If she seems to like math for its own sake, but is also interested in programming and engineering, she could try working through a textbook like Gallian’s “Contemporary Abstract Algebra” or Cameron’s “Combinatorics”. I seem to remember that both are fairly accessible, would give her a flavor for what more-advanced math is like, and include non-trivial programming-project exercises in most chapters.
Alternately, she could take the material being taught in her math classes right now, and write programs to “do her homework.” She’ll learn a bit more this way than just going through the motions. If she documents her code well, she can come back to it later to relearn things that get rusty. She could even make it into interactive widgets, put up on a blog, and have a nice portfolio to show off when applying to college…
To me, it all depends upon the goal when this was set up. I assume there are some gaps that needed filling and you are working to fill those in before she hits calculus? Or maybe the goal is just to get her back to a place where she is motivated again? Bottom line is this: if you feel she’ll be in a place where she can succeed moving forward, I think you’ve done the job!
Incidentally, I just found out I am teaching a class called “Algebra III” next year. Another weird sandwich class that is designed for kids who passed Algebra II with a low grade but not ready for our IB equivalent precalculus classes. It’ll be interesting to see what the content expectations will be for a class like that.

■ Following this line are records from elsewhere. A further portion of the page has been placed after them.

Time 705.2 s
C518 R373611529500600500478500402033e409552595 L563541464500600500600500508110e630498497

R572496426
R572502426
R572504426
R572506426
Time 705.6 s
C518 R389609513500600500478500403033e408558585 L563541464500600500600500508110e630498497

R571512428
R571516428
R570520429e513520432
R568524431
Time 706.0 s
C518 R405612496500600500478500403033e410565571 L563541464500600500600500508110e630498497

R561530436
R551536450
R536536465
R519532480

@Marshall- I am doing the same class. My name for it was “Algebra 2 without the 12 weeks of Algebra 1 review”, which is essentially what our Algebra 2 looks like.
Doesn’t it just seem silly to call these things classes? I mean, what’s the point when we’re all just hitting at core competencies anyway? Why not just blow the whole schedule up, and let teachers just run with the kids in the wild? I’m sick of pretending that all my students are the same and that it takes them 18 weeks to learn everything.

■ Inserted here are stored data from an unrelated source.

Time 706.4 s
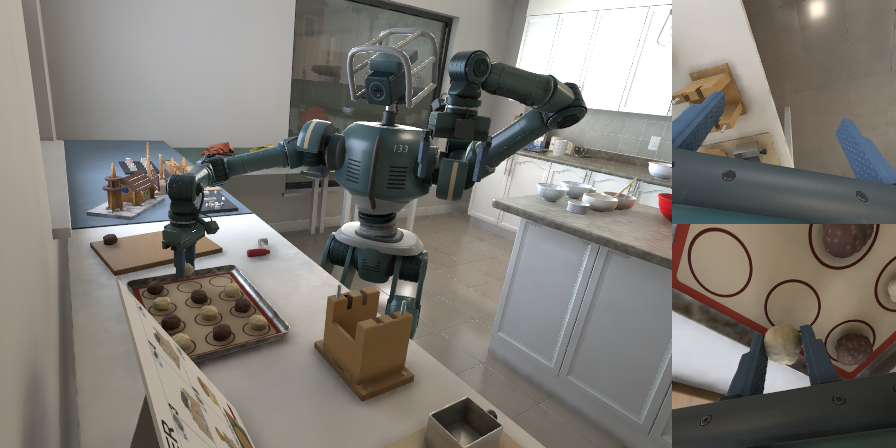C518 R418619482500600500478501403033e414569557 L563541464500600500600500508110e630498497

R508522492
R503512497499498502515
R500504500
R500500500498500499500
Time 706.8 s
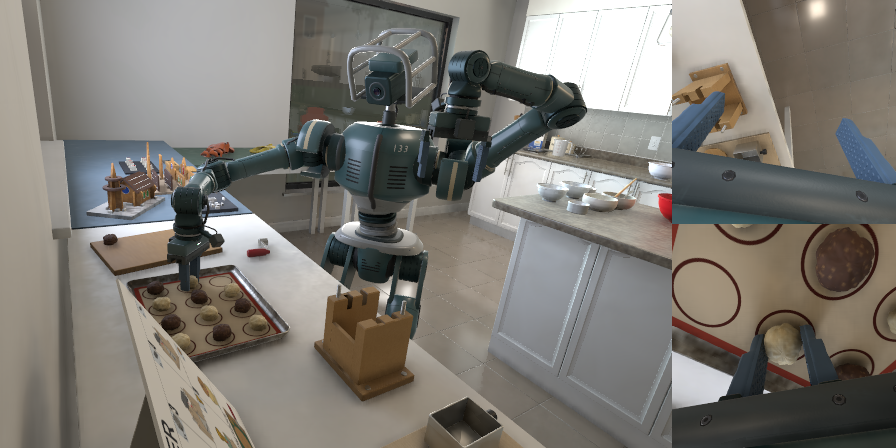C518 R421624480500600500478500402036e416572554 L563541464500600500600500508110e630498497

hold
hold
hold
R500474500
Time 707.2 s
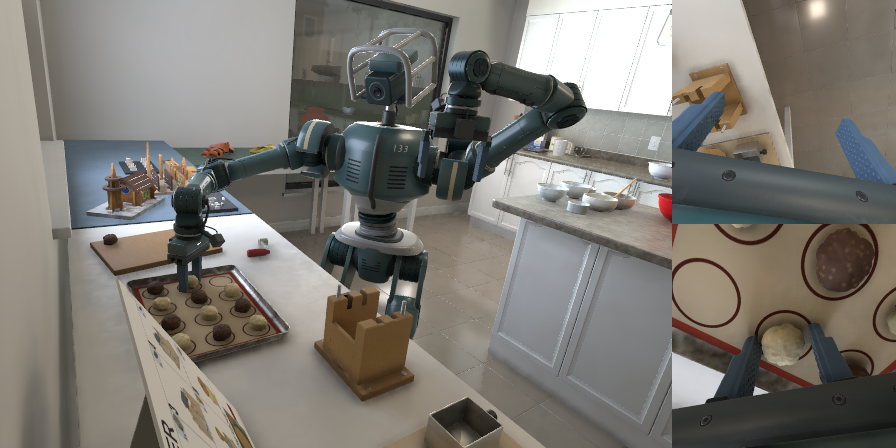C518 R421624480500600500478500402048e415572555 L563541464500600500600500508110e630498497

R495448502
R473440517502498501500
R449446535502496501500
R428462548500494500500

Trite little activities? Yougottabekiddinme! That’s way better than any math class I ever had in school. 6 years of secondary math starting with pre-algebra, 20 credits in college, ONE project. Application problems in the book were the most fun I ever had, and they really didn’t teach me how to apply math. Cut yourself some slack.
As for the perceived need to delay a year, I suggest they take stats. I never had the class, but learned it by tutoring, and it’s way more useful to the average person than Calc. Imagine If the general public could actually understand and intelligently question the results of a scientific study reported in a magazine! I’ve read, from a medical researcher who wrote a stats book, that an alarming number of researchers don’t understand statistics well enough to use it properly.
+1 for the being-useful comment. I have NO IDEA why calculus is the end all for high school. ‘Tis ridiculous.
Well what SHOULD be the end all math course for high school? I know at our college the first math course we teach is Calculus…so students have to come with PreCalc done already. If they want to do Physics or harder math/sciences, it is considered better if Calculus is already done at high school level…where it moved slower…so they can take it again in college as review or jump right into their sciences with more confidence.